When DCs can see global inventory positions and transportation costs, they make different trade-offs. When planners have tools that calculate optimal rebalancing automatically, they focus on strategic rather than tactical decisions.

The Future of Dynamic Networks

The success of this project points toward a fundamental shift in supply chain thinking: From static networks to dynamic networks. From hierarchical flows to networked flows. From local optimization to system-wide optimization.

The technology exists. The modeling techniques are proven. The economic benefits are substantial.
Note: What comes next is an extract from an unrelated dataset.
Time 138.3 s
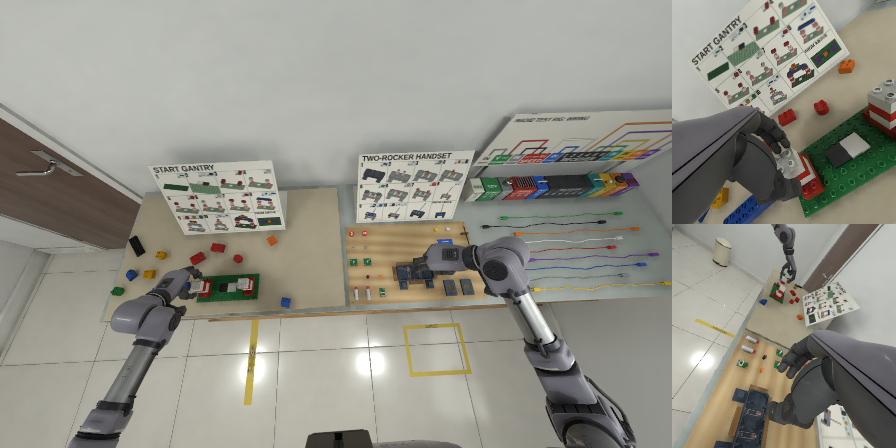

What's needed is organizational commitment to network thinking over functional thinking. To system optimization over local optimization. To short-term complexity in service of long-term simplicity.

The Strategic Lesson

Inventory rebalancing through lateral transshipment delivered 10-25% cost reductions for BSC. But the real value wasn't in the savings—it was in the strategic capability.

BSC now has a methodology for turning imbalances into opportunities. For treating global inventory as a fungible asset rather than a collection of local assets. For responding to demand volatility with flexibility rather than buffer stock.

This capability becomes particularly valuable in uncertain environments. When demand patterns shift—as they did during Covid—companies with dynamic networks adapt faster than companies with static networks.

The question isn't whether lateral transshipment makes sense. The question is whether your supply chain can adapt to the new reality of permanent volatility.

And adaptation, like optimization, starts with seeing the network as a system rather than a collection of parts.